Initiativen von Pro Oriente

Im Rahmen des Empfangs stellte der Präsident der Stiftung „Pro Oriente“, Alfons Kloss, drei internationale ökumenische Konferenzen vor, die Pro Oriente im Rahmen des Synodalen Prozesses im Herbst 2022 in Rom gemeinsam mit dem Institut für Ökumenische Studien der Päpstlichen Universität St. Thomas von Aquin (Angelicum) organisierte. Mehr als 150 Expertinnen und Experten aus den orthodoxen und orientalischen Kirchen präsentierten dort synodale Theologien, praktische Erfahrungen und unterschiedliche Ausdrücke von Spiritualität in den verschiedenen Kirchen, um diese für den von Papst Franziskus initiierten Synodalen Prozess der katholischen Kirche fruchtbar zu machen.
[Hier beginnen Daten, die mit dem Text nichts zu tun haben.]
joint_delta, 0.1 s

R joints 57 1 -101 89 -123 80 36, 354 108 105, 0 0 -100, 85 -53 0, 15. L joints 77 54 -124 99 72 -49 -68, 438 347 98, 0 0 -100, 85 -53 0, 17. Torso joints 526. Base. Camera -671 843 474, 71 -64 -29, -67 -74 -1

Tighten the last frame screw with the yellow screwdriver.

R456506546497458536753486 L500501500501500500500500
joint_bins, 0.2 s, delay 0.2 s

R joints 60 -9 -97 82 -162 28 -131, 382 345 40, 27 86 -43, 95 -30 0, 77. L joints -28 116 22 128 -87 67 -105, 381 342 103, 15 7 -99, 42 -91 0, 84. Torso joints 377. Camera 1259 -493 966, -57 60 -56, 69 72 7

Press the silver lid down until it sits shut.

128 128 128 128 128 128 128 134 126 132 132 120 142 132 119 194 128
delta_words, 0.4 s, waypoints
Zusätzlich wurde der Film „Listening to the East“ produziert, der die Vielfalt synodaler Praktiken und Strukturen im Leben der orthodoxen und orientalischen Kirchen einem breiten Publikum näherbringen soll.
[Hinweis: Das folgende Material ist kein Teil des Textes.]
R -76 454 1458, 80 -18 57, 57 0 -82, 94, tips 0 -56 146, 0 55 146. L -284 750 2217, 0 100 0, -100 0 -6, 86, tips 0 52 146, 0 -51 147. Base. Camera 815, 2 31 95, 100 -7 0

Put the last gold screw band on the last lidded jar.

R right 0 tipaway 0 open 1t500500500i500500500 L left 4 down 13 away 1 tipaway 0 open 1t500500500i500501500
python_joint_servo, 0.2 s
Viola Raheb, evangelische Theologin und als Expertin bei Pro Oriente für Wissenschaftskommunikation zuständig, stellte das Projekt „Healing of Wounded Memories“ („Heilung verletzter Erinnerungen“) vor. Von 9. bis 11. November 2023 fand in Wien eine erste internationale Konferenz statt, an der rund 50 Teilnehmende aus Europa, den USA und dem Nahen Osten Aspekte einer Theologie der Versöhnung reflektierten und zugleich konkrete geopolitische Konfliktfelder in der Ukraine, in Südosteuropa und im Nahen Osten in den Blick nahmen. 2024 und 2025 werden regionale Workshops in besagten Regionen stattfinden. Die Ergebnisse dieser Workshops sollen dann in einer großen Abschlusskonferenz in Wien 2025 oder 2026 zusammengeführt werden. Bei der Konzeption des Projekts habe man noch nicht wissen können, dass es nun in den behandelten Regionen Kriege gebe und so zu den alten Wunden immer wieder neue hinzugefügt würden, sagte Raheb. Umso wichtiger sei das Projekt, über das sie auch einen kurzen Film präsentierte.
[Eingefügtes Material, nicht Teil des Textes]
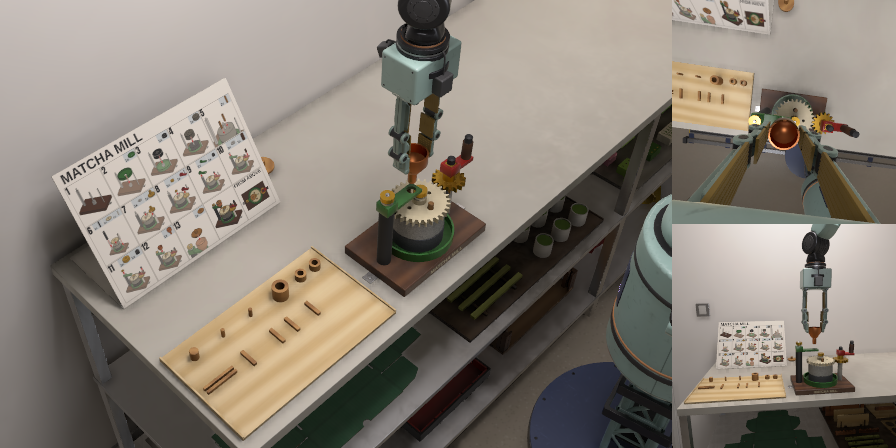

Kirchliche Vielfalt in Österreich

Der Einladung Schönborns waren die Vertreterinnen und Vertreter aller in Österreich anerkannten Kirchen gefolgt. Gekommen waren u.a. der armenisch-apostolische Bischof und Vorsitzende des Ökumenischen Rates in Österreich, Tiran Petrosyan, der koptische Bischof Anba Gabriel, der russisch-orthodoxe Bischof Aleksij Zanochkin, die evangelische Synodenpräsidentin Ingrid Monjencs, die evangelische Oberkirchenrätin Ingrid Bachler, die evangelisch-methodistische Pastorin Esther Handschin und Superintendent Stefan Schröckenfuchs, Domdekan Rudolf Prokschi, der syrisch-orthodoxe Chorepiskopus Emanuel Aydin und der griechisch-orthodoxe Archimandrit Athanasisus Buk. Weiters auch der römisch-katholische Weihbischof Franz Scharl, der rumänisch-orthodoxe Bischofsvikar Nikolae Dura, der anglikanische Kanonikus Patrick Curran, Ostkirchen-Generalvikar Yuriy Kolasa, Pastor Walter Klimt von den Baptisten, der Vorsitzende der Freikirchen in Österreich, Pastor Franz Gollartz, und Pfarrer Ninos Babisha von der Assyrischen Kirche des Ostens.

Vor dem Empfang fand in der armenisch-apostolischen Kirche in Wien-Landstraße eine ökumenische Vesper statt, der Bischof Tiran Petrosyan vorstand. Dabei rief der rumänisch-orthodoxe Theologe Ioan Moga in seiner Predigt zur Überwindung der Trägheit in der Ökumene auf.